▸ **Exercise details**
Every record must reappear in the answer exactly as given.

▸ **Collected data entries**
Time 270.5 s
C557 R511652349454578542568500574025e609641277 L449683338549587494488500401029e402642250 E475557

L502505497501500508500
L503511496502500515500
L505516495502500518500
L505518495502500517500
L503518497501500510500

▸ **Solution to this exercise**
Time 270.5 s
C557 R511652349454578542568500574025e609641277 L449683338549587494488500401029e402642250 E475557

L502505497501500508500
L503511496502500515500
L505516495502500518500
L505518495502500517500
L503518497501500510500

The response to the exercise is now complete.